The Blacklist s2 ep 12

A cult leader preaches an unpleasant sexual morality to his followers, before a child is produced in front of the congregation, dressed as a bride and apparently about to be married to an adult. The wedding can’t take place because an unknown group storms the cult’s compound, killing most of them, while the leader, Justin Kenyon of the Kenyon Family – this week’s Blacklisters – goes missing. It’s a creepy opening to a supremely creepy episode, in which the corruption of children will recur as a theme – some of them are driving vehicles loaded with explosives, and others were cast out of the Kenyon cult at an early age and went feral as a result.

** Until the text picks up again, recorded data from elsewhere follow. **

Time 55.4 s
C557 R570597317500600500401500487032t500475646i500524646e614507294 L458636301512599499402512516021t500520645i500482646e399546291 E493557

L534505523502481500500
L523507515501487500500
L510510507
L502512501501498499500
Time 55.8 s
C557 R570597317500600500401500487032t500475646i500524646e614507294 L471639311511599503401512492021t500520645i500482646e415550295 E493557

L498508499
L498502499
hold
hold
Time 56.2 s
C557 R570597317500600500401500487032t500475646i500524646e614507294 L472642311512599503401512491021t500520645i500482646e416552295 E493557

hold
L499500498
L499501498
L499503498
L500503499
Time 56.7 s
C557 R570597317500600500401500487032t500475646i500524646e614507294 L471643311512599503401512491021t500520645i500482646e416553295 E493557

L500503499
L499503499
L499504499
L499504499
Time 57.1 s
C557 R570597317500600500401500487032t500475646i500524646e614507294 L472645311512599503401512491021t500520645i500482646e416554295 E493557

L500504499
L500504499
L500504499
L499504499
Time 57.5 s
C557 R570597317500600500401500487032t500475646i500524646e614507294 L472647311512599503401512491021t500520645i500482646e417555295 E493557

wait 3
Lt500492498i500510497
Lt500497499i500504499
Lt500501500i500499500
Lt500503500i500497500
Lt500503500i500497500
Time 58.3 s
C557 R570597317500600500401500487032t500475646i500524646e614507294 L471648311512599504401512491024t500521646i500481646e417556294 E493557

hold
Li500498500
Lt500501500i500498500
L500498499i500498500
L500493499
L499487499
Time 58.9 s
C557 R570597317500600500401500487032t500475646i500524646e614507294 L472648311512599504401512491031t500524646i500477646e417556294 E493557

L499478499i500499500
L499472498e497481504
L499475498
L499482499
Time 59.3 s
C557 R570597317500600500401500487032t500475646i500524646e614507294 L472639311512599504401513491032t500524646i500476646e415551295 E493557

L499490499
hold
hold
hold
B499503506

Red advises the FBI that the Kenyons make their money from storing weapons for baddies in buried shipping containers, which brings Keen and Ressler into the picture. Armed with a warrant, they lead a raid on the compound, although as usual they’ll be kidnapped. Also as usual, there’s something in all of this for Red; once the dust has settled, he goes into one of the underground bunkers, where he finds a vehicle which looks like a 60s Presidential car of the sort in which John F. Kennedy was assassinated. Whether it’s actually supposed to be that car isn’t discussed, although I can’t imagine that the fact that the real vehicle is in a museum will get in the way of The Blacklist’s writers if that’s the road they decide to go down. Anyway, there’s a McGuffin-holding briefcase in the boot of the car, which Red retrieves. He then phones a number picked up from Alan Fitch’s St. Petersburg safe, and a mysterious person – presumably a new Big Bad – answers.

It could be argued, and I probably wouldn’t disagree, that this episode still didn’t come close to the highpoints of season 1. But it managed to establish and maintain a genuinely nasty and unsettling atmosphere throughout, and I mean that as a compliment.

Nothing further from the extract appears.